Additionally, we screened known CHH-associated genes in CPHD probands who did not harbor pathogenic variants in established CPHD genes. We identified five rare variants predicted to be pathogenic across three CHH genes (NSMF, NTN1, and STUB1) (Supplementary Table S11); three unrelated probands carried a heterozygous NSMF variant. These findings indicate that a subset of CPHD probands may carry contributory alleles within CHH-related pathways, supporting partial genetic overlap between the two conditions.
Genetic heterogeneity of syndromes associated with Gn deficiency
Among the 16 syndromic Gn deficiency individuals, 10 met the 2016 clinical diagnostic criteria for CHARGE syndrome, each presenting with at least two major features (Figs 1 and 2C; Supplementary Table S12). Notably, two patients displayed oligogenic inheritance patterns involving CHD7 in combination with IL17RD or NRP2. Consistent with a prior study (Xu et al., 2018), CHD7 emerges as a shared genetic contributor, being mutated in nine CHARGE syndrome cases and seven CHH cases within our cohort (Supplementary Table S12).
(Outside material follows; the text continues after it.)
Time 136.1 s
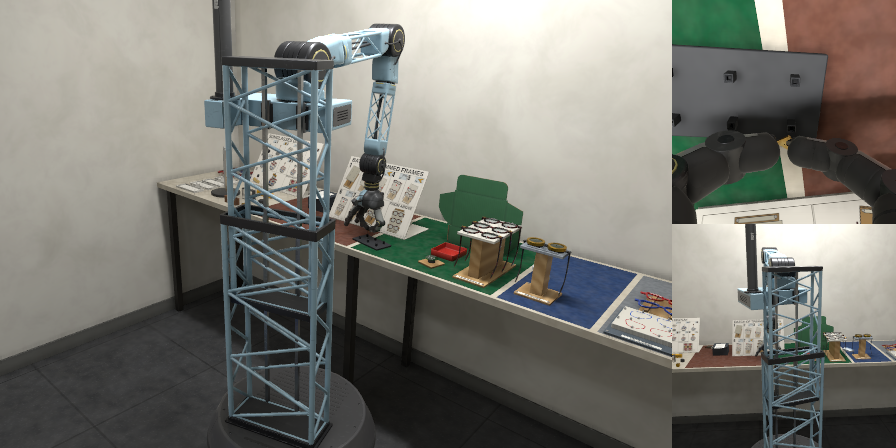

Our cohort included six additional patients with Gn deficiency in the context of other syndromic conditions: five with SOD and one with Moebius syndrome (Supplementary Table S13). One SOD patient with CPHD carried a rare variant in NTN1 (p.Asp39Gly); a second SOD patient with KS features had a pathogenic variant in FGFR1 (c.828_828delinsAGG); and a third SOD/KS patient harbored LP variants in CHD7 (p.Gly1982Glu) and POLR3B (p.X1076Arg). All variants identified in SOD patients occurred in genes classically associated with CHH, further reinforcing the developmental overlap between these disorders.
Discussion
Hypogonadism in CPHD: not necessarily of pituitary origin
Hypogonadism in CPHD has traditionally been attributed to intrinsic defects of the pituitary gland. Indeed, patients with CPHD frequently exhibit Gn deficiency associated with other pituitary hormone deficiencies, supporting a pituitary-based mechanism. However, accumulating clinical and experimental evidence indicates that the etiology of hypogonadism in CPHD is not exclusively limited to pituitary dysfunction. In our CPHD cohort, 3 out of 10 patients with Gn deficiency exhibited a normal response to the LHRH stimulation test, indicating that a sufficient number of functional gonadotrophs were preserved. An alternative, non-mutually exclusive explanation is that the primary defect resides at the level of GnRH neuronal development and function, supporting the dual-defect model involving both hypothalamic and pituitary contributions.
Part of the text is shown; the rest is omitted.